Studio album by Christina Stürmer
- Released: 4 April 2008
- Recorded: 2008
- Genre: pop; acoustic pop;
- Length: 47:28
- Label: Polydor
- Producer: Thorsten Brötzmann

Christina Stürmer chronology
| Lebe lauter (2006) | laut-Los (2008) | In dieser stadt (2009) |

Singles from laut-Los
- "Träume leben ewig" Released: 28 March 2008; "Fieber" Released: 23 May 2008;

= Laut-Los =

laut-Los is the first acoustic album by Christina Stürmer. Released on 4 April 2008, it includes five new songs. The song "Fieber" is the official anthem of the Austrian soccer team for the EURO 2008.

==Background==
All the songs on laut-Los were re-recorded for the album in "unplugged" format except five new songs. Träume leben ewig, Optimist, Nie zu spät, Fieber, and Ochester in mir are new songs not previously recorded on any of Christina Stürmer's previous albums.

==Release==
"Träume leben ewig", the first single from laut-Los, was released on 28 March 2008. It reached number ten in Austria but failed to meet the same success in Germany, reaching number forty on the charts there. The music video for the song starts with Stürmer lying in a chalk-lined bed. Shots of her and her band performing as shown. Stürmer is then shown at an outside café. Throughout the video, shots of Stürmer singing and looking out the window are shown.

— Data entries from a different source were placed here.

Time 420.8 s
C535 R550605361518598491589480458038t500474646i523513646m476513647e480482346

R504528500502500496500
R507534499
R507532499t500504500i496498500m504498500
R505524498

"Fieber" was the second single from laut-Los. The song was released on 23 May 2008. Fieber is also the official anthem of the Austrian soccer team for the EURO 2008. The music video for Fieber shows Stürmer sitting outside watching the soccer game, and throughout the video, other sports fans join her and by the end of the video she has a crowd with her watching the game. The single "Mitten unterm Jahr" was released on 16 November 2007. It was only released in Austria, reaching number four on the charts.

The album was certified Platinum in Austria.

== Track listing ==
1. Augenblick am Tag (Day in the Blink of an Eye) - 3:09
2. Glücklich (Lucky) - 2:55
3. Träume leben ewig (Dreams Live Forever) - 3:52
4. Optimist (Optimist) - 3:08
5. Mitten Unterm Jahr (Under the Middle Years) - 4:19
6. Nie zu spät (Never Too Late) - 4:07
7. Fieber (Fever) - 3:11
8. An Sommertagen (On Summerdays) - 3:25
9. Geh nicht wenn du kommst (Do Not Go If You Come) - 4:02
10. Orchester in mir (Orchestra in Me) - 3:40
11. Ich lebe (I Live) - 3:16
12. Engel fliegen einsam (Angels Fly Lonely) - 4:14
13. Lebe lauter (Live Louder) - 3:52
14. Ohne Dich (Without You) - 3:12 [iTunes only]

==Charts==

===Weekly charts===

| Chart (2008) | Peak position |
|---|---|
| Austrian Albums (Ö3 Austria) | 1 |
| German Albums (Offizielle Top 100) | 9 |
| Swiss Albums (Schweizer Hitparade) | 13 |

===Year-end charts===

| Chart (2008) | Position |
|---|---|
| Austrian Albums (Ö3 Austria) | 10 |

== Certifications ==

| Region | Certification | Certified units/sales |
| Austria (IFPI Austria) | Platinum | 20,000^{*} |
^{*} Sales figures based on certification alone.